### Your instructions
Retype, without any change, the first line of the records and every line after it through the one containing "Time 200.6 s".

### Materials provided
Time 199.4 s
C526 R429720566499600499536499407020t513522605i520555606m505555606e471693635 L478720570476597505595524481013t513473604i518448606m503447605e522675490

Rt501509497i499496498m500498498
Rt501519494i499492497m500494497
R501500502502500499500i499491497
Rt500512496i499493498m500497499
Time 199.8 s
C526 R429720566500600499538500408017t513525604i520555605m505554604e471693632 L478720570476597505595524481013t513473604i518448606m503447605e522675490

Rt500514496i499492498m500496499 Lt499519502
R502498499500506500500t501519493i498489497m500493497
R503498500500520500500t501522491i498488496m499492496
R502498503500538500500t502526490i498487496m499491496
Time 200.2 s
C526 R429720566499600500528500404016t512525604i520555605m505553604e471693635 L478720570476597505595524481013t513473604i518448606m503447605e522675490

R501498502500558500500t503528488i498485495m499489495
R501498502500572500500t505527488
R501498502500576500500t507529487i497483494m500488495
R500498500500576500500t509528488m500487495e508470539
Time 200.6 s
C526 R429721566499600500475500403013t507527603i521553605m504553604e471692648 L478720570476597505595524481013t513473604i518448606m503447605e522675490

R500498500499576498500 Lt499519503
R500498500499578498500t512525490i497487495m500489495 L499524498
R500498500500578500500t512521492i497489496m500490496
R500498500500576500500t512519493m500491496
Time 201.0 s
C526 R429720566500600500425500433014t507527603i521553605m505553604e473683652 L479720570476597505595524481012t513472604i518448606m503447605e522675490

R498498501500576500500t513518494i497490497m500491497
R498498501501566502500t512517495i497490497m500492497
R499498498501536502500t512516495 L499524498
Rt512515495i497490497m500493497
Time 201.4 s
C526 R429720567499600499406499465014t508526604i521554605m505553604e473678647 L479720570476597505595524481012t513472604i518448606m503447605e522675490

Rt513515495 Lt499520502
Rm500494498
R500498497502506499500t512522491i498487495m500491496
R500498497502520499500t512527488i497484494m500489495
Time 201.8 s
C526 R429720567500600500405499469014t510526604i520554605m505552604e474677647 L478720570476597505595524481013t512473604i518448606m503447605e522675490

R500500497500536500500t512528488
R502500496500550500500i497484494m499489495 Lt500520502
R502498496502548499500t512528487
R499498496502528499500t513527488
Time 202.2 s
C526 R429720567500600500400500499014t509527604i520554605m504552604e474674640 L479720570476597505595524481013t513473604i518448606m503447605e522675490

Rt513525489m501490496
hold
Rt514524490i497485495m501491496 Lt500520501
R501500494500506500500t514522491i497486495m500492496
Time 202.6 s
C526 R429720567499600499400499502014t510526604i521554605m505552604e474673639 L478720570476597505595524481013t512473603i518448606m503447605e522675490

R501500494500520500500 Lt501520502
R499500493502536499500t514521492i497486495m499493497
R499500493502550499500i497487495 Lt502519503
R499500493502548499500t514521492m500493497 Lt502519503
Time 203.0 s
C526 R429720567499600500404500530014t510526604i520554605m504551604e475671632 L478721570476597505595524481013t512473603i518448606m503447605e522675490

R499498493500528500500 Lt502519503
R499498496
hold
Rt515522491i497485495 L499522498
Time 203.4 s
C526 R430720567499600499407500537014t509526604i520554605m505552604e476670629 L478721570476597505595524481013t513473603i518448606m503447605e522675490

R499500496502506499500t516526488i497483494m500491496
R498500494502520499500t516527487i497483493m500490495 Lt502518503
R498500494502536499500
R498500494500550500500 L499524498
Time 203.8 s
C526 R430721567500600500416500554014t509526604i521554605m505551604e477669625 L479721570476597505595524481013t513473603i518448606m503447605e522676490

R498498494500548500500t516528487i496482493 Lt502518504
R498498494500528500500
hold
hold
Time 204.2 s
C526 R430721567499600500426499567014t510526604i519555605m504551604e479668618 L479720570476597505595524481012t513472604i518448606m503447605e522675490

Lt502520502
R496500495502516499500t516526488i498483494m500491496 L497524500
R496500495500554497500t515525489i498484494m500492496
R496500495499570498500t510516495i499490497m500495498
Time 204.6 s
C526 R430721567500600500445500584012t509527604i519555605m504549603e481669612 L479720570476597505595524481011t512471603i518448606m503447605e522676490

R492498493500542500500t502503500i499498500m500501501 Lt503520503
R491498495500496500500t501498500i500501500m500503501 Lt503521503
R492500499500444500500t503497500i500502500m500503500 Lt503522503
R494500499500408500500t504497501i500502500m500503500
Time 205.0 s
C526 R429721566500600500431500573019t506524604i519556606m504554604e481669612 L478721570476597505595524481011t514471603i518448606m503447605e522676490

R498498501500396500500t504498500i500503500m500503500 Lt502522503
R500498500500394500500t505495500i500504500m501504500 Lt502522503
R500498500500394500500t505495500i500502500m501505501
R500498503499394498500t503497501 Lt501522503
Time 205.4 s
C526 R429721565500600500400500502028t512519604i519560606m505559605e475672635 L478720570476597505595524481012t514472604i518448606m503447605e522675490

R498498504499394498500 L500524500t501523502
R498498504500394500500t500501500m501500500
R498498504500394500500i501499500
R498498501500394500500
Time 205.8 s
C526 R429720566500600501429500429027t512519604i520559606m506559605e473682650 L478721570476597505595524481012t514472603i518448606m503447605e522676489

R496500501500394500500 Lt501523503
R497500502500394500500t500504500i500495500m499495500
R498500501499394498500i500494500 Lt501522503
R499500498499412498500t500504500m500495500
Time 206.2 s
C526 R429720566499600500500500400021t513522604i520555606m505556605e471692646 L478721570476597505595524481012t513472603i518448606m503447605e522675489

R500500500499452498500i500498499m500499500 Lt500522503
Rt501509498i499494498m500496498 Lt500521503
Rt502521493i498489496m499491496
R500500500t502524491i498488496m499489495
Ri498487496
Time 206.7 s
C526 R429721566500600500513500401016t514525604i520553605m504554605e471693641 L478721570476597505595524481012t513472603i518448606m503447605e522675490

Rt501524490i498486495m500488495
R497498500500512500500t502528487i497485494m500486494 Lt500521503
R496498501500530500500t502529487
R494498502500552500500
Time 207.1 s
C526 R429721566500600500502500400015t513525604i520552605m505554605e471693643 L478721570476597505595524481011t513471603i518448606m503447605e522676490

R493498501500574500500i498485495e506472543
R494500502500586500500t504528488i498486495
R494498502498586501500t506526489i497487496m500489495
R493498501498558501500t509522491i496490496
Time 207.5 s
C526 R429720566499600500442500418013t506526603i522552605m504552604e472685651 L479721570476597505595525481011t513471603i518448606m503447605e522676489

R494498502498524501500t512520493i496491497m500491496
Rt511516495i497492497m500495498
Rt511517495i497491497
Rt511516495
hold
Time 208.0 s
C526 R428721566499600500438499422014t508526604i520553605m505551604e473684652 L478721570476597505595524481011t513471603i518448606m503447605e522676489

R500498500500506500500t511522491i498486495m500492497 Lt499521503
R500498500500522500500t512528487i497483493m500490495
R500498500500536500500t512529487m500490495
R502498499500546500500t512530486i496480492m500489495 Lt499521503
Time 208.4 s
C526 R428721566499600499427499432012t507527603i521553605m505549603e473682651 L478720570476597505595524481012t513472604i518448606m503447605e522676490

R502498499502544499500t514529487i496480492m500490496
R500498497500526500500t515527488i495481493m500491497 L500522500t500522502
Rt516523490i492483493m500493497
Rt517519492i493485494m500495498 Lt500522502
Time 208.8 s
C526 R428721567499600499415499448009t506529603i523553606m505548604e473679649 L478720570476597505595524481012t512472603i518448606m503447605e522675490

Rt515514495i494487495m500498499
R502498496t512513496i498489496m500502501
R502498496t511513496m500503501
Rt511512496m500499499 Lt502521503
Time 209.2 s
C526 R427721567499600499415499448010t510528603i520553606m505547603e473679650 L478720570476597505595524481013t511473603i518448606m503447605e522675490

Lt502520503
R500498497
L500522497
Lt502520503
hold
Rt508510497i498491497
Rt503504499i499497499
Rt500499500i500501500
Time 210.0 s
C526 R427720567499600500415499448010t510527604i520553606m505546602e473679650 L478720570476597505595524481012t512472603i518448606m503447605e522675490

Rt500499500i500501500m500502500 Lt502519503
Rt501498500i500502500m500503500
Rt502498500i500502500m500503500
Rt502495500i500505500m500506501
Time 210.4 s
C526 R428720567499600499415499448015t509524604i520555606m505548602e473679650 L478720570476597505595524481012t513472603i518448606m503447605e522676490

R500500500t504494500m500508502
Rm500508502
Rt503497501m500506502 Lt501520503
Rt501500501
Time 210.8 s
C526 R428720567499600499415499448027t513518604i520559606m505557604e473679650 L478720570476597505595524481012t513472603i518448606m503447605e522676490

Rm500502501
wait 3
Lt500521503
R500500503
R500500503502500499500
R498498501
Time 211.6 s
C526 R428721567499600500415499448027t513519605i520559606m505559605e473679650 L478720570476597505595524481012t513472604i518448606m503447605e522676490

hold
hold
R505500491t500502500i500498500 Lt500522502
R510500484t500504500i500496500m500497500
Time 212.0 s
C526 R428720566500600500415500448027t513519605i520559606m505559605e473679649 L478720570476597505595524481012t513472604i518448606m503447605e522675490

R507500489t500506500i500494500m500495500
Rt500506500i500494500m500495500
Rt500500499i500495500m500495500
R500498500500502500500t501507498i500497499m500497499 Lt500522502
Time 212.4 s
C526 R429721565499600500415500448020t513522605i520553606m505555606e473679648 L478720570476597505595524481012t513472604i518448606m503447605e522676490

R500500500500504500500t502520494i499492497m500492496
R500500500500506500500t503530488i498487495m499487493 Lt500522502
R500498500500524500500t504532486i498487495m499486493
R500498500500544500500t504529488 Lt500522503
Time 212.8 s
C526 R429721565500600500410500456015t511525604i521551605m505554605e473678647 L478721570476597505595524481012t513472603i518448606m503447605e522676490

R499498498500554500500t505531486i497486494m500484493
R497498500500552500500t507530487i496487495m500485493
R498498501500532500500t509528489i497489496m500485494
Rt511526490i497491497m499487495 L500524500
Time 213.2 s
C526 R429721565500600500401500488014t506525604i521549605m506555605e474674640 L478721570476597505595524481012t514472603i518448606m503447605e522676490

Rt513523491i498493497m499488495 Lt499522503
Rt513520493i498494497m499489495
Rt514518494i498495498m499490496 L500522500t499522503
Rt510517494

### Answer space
Time 199.4 s
C526 R429720566499600499536499407020t513522605i520555606m505555606e471693635 L478720570476597505595524481013t513473604i518448606m503447605e522675490

Rt501509497i499496498m500498498
Rt501519494i499492497m500494497
R501500502502500499500i499491497
Rt500512496i499493498m500497499
Time 199.8 s
C526 R429720566500600499538500408017t513525604i520555605m505554604e471693632 L478720570476597505595524481013t513473604i518448606m503447605e522675490

Rt500514496i499492498m500496499 Lt499519502
R502498499500506500500t501519493i498489497m500493497
R503498500500520500500t501522491i498488496m499492496
R502498503500538500500t502526490i498487496m499491496
Time 200.2 s
C526 R429720566499600500528500404016t512525604i520555605m505553604e471693635 L478720570476597505595524481013t513473604i518448606m503447605e522675490

R501498502500558500500t503528488i498485495m499489495
R501498502500572500500t505527488
R501498502500576500500t507529487i497483494m500488495
R500498500500576500500t509528488m500487495e508470539
Time 200.6 s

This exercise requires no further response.